Nothing is so deceptive as
human reasoning,--nothing so slippery and reversible as what we have
decided to call 'logic.' The truest compass of life is spiritual
instinct."
"And what of those who have no spiritual instinct?" demanded
Vergniaud.
"I do not think there are any such. To us it certainly often seems
as if there were masses of human beings whose sole idea of living is
to gratify their bodily needs,--but I fancy it is only because we do
not know them sufficiently that we judge them thus. Few, if any, are
so utterly materialistic as never to have had some fleeting
intuition of the Higher existence. They may lack the force to
comprehend it, or to follow its teaching,--but in my opinion, the
Divine is revealed to all men once at least in their lives."

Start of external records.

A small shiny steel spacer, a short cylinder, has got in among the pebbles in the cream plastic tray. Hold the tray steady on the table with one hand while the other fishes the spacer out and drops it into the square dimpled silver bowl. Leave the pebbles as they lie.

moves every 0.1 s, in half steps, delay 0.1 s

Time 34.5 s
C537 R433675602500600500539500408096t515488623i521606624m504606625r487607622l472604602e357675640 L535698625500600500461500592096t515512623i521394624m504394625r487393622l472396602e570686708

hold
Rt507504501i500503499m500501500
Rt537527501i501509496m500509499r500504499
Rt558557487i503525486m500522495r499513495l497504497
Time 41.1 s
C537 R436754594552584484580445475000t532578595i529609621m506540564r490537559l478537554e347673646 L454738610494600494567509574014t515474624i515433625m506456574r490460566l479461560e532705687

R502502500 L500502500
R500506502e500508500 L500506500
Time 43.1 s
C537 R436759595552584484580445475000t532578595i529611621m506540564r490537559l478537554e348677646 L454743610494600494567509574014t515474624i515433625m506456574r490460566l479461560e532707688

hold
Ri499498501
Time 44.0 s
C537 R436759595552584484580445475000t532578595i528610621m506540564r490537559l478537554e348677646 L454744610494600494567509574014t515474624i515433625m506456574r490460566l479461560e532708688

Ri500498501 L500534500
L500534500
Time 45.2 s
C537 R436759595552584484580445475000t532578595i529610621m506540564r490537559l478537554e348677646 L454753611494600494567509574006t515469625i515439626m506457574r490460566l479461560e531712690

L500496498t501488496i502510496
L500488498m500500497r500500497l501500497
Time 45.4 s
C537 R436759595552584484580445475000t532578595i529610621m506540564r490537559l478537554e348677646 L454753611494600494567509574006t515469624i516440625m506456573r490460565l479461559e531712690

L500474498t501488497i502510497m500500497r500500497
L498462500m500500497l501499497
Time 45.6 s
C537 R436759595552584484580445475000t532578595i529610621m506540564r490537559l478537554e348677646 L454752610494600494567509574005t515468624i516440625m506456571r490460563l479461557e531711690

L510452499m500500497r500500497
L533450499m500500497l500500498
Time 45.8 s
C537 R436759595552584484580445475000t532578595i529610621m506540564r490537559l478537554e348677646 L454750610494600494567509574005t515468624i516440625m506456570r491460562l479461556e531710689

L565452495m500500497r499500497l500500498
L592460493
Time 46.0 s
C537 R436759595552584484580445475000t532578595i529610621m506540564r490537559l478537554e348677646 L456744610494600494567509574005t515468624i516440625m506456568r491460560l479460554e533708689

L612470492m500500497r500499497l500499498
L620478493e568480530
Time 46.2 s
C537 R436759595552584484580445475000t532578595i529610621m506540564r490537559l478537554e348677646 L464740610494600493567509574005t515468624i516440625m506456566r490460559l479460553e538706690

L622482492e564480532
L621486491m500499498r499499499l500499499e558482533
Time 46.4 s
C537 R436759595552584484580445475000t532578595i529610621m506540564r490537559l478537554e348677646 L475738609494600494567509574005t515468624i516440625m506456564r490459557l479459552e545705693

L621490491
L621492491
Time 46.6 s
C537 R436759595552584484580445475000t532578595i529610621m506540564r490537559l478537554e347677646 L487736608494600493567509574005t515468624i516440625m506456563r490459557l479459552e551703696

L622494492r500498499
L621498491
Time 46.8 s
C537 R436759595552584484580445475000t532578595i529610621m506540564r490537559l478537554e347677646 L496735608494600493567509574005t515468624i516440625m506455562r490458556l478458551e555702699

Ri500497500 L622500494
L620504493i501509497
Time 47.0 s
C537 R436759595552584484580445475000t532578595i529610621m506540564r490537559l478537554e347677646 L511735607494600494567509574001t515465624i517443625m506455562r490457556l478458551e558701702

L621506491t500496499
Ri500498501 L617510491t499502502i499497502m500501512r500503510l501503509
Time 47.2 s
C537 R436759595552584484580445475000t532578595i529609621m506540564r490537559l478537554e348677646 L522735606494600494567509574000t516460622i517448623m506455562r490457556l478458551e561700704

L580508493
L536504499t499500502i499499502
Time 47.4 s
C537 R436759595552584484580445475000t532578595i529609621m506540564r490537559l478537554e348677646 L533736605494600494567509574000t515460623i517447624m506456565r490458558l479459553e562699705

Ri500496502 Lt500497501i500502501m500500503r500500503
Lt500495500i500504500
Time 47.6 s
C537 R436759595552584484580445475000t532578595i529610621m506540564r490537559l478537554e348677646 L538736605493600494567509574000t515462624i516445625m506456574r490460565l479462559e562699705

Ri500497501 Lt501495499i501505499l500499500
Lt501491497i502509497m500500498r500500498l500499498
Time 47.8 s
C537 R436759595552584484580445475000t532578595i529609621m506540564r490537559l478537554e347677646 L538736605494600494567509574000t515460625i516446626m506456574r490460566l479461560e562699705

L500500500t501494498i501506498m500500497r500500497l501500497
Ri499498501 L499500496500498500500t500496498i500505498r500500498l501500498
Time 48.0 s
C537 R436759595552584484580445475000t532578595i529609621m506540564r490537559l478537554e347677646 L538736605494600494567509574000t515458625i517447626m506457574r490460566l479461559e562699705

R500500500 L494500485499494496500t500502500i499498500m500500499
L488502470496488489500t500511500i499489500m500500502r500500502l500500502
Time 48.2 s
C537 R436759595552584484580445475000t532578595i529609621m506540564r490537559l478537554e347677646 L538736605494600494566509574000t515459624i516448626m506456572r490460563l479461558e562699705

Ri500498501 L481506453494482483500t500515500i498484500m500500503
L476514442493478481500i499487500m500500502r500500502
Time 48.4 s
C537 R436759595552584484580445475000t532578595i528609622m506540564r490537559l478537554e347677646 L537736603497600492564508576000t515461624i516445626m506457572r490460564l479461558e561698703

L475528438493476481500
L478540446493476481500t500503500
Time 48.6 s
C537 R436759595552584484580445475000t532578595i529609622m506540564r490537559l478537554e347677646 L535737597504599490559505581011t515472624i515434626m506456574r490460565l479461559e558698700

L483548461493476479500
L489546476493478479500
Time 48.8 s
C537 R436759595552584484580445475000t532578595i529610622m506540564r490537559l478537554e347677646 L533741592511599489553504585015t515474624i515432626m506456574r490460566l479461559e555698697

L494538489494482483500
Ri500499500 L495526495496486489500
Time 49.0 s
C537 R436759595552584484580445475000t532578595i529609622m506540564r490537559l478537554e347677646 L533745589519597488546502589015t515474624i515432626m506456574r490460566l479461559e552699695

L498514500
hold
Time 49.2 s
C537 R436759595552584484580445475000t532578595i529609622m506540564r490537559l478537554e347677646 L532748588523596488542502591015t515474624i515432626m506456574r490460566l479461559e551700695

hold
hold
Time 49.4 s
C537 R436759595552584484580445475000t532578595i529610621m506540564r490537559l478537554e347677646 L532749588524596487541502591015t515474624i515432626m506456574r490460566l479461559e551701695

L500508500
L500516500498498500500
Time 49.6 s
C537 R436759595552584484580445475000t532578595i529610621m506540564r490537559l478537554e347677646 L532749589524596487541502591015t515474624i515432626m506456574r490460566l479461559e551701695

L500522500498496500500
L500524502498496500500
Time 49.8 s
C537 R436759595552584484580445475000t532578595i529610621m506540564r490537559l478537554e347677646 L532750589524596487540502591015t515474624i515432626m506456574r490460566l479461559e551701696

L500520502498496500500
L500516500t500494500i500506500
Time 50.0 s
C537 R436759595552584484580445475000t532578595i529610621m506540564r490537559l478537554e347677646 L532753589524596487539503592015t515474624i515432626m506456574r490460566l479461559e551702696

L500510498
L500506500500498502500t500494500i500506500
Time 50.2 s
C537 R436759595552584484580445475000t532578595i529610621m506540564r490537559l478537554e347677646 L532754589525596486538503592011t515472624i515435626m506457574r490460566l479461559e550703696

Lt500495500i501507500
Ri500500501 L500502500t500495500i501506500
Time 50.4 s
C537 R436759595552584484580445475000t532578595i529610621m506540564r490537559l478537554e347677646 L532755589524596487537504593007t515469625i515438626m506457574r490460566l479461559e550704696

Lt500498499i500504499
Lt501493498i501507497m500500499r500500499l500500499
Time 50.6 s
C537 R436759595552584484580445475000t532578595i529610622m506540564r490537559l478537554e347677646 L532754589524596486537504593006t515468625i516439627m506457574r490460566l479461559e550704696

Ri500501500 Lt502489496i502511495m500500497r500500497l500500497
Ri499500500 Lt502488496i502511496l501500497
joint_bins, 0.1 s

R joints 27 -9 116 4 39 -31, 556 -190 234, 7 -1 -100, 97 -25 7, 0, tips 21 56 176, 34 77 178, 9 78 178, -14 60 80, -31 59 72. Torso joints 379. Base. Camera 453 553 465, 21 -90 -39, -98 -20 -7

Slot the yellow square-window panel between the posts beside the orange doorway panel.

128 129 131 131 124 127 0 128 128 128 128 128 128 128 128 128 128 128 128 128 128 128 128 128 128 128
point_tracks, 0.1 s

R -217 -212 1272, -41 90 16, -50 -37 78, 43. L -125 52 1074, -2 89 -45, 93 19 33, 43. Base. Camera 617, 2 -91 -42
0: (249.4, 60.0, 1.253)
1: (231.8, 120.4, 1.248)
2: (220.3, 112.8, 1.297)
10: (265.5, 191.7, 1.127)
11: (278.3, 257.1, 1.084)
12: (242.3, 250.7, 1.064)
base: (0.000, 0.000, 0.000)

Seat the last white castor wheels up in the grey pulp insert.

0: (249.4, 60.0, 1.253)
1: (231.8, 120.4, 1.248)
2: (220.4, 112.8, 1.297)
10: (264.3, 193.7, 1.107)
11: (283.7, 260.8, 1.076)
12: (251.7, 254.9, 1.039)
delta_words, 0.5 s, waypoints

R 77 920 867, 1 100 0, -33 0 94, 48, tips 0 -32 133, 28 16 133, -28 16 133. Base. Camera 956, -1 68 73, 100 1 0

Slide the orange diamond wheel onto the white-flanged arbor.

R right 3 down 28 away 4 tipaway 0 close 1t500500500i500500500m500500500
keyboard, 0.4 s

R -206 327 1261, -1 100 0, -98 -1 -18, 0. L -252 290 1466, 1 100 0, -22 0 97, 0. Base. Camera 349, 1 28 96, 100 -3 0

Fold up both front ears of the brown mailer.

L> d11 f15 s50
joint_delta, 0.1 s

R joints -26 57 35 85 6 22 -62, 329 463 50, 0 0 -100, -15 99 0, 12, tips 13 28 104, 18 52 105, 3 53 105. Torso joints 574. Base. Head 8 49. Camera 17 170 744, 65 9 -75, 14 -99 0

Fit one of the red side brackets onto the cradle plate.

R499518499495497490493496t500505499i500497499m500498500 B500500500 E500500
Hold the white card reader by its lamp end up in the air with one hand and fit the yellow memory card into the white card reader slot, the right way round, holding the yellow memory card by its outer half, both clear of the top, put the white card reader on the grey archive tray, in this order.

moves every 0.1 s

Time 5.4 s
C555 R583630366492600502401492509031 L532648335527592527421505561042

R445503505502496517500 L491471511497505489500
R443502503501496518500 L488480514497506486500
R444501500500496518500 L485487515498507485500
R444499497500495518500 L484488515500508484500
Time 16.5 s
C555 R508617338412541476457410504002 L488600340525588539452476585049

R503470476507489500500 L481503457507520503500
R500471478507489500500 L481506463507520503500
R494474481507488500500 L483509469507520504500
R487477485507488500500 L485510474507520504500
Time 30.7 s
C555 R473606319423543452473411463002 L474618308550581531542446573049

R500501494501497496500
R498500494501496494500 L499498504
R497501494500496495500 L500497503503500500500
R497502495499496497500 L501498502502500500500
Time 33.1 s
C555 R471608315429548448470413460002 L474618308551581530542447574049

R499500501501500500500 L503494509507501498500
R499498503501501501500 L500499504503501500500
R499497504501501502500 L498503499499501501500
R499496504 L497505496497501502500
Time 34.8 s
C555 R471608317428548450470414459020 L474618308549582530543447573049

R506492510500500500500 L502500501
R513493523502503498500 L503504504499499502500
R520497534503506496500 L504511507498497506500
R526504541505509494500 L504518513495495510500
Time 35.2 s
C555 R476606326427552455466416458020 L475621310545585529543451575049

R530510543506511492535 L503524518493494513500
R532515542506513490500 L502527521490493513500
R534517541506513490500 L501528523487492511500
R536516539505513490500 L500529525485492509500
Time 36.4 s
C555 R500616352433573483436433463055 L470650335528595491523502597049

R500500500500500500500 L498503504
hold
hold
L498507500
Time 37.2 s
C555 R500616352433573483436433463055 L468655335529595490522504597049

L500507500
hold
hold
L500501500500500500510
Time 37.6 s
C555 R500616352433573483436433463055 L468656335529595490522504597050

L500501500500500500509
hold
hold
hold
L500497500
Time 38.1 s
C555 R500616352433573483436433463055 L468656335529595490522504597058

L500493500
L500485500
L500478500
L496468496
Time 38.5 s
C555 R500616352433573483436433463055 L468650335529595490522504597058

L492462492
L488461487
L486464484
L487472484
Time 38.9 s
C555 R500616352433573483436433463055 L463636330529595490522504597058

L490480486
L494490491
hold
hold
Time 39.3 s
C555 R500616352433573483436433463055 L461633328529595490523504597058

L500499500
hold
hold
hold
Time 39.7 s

They had by this time passed out of the drawing-room, and now,
ascending three steps, they went through a curtained recess into
Angela Sovrani's studio,--a large and lofty apartment made beautiful
by the picturesque disorder and charm common to a great artist's
surroundings. Here, at a grand piano sat Angela herself, her song
finished, her white hands straying idly over the keys,--and near her
stood the gentleman whom the Abbe Vergniaud had called "a terrible
reformer and Socialist" and who was generally admitted to be
something of a remarkable character in Europe.